A new study suggests CBN has the potential for treating age-related neurodegenerative diseases.
More findings on the cannabinoid CBN could lead to the development of new treatments for neurodegenerative diseases such as Alzheimer’s and Parkinson’s, say researchers.
A new study by scientists at the Salk Institute in California suggests CBN has the potential for treating age-related neurodegenerative diseases like Alzheimer’s.
Derived from the cannabis plant, CBN is similar to THC but is not psychoactive and is less heavily regulated by bodies such as the FDA.
Previous research by senior author Pamela Maher, a research professor and head of Salk’s Cellular Neurobiology Laboratory, found that CBN had neuroprotective properties, but it wasn’t clear how it worked.
These new findings, published in the journal Free Radical Biology and Medicine, explain how CBN protects brain cells from damage and death.
“We’ve found that cannabinol protects neurons from oxidative stress and cell death, two of the major contributors to Alzheimer’s,” says Maher.
“This discovery could one day lead to the development of new therapeutics for treating this disease and other neurodegenerative disorders, like Parkinson’s disease.”

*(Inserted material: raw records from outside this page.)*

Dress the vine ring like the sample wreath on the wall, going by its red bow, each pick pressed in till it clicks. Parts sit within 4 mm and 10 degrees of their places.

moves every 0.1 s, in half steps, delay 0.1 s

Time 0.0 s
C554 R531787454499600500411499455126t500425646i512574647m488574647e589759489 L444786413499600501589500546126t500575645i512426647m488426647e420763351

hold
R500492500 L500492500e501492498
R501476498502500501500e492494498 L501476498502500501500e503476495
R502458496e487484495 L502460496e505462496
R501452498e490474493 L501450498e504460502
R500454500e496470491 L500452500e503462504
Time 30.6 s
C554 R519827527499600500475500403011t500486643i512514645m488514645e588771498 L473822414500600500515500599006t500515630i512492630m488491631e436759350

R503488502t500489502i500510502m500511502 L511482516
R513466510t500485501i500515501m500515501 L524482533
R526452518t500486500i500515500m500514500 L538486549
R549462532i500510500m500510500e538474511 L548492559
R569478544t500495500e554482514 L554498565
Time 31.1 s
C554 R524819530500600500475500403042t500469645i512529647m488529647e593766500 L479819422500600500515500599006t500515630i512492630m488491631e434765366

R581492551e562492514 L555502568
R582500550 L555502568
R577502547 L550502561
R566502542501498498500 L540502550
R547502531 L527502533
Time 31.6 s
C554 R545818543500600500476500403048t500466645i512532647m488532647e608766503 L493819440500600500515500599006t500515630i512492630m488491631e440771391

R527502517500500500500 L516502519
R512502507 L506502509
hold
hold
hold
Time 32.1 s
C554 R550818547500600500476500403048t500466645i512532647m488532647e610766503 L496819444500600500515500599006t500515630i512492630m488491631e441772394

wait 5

Maher’s team looked at the process of oxytocin, which is thought to occur in the ageing brain and which growing evidence suggests may be a cause of Alzheimer’s disease.
In the study, the scientists treated nerve cells with CBN and introduced an agent to stimulate oxidative damage.
They found that the CBN worked by protecting mitochondria, the cell’s powerhouses, within the neurons. In damaged cells, oxidation causes the mitochondria to curl up like doughnuts—a change also seen in ageing cells taken from the brains of people with Alzheimer’s disease.
However, treating cells with CBN prevented the mitochondria from curling up and kept them functioning well.
To confirm the interaction between CBN and mitochondria, researchers replicated the experiment in nerve cells with the mitochondria removed. In these cells, CBN no longer demonstrated its protective effect.
“We were able to directly show that maintenance of mitochondrial function was specifically required for the compound’s protective effects,” Maher said.
Potential for other diseases
In another key finding, researchers showed that CBN did not activate cannabinoid receptors, which are required for cannabinoids to produce a psychoactive response. Thus, CBN therapeutics would work without causing the individual to become “high.”
First author Zhibin Liang, a postdoctoral fellow in the Maher lab, said, “CBN is not a controlled substance like THC, the psychotropic compound in cannabis, and evidence has shown that CBN is safe in animals and humans. Because CBN works independently of cannabinoid receptors, CBN could also work in a wide variety of cells with ample therapeutic potential.”
In addition to Alzheimer’s, the findings have implications for other neurodegenerative diseases, such as Parkinson’s, which is also linked to glutathione loss.
“Mitochondrial dysfunction is implicated in changes in various tissues, not just in the brain and ageing, so the fact that this compound can maintain mitochondrial function suggests it could have more benefits beyond the context of Alzheimer’s disease,” Maher said.
She added that the study shows the need for further research into CBN and other lesser-studied cannabinoids.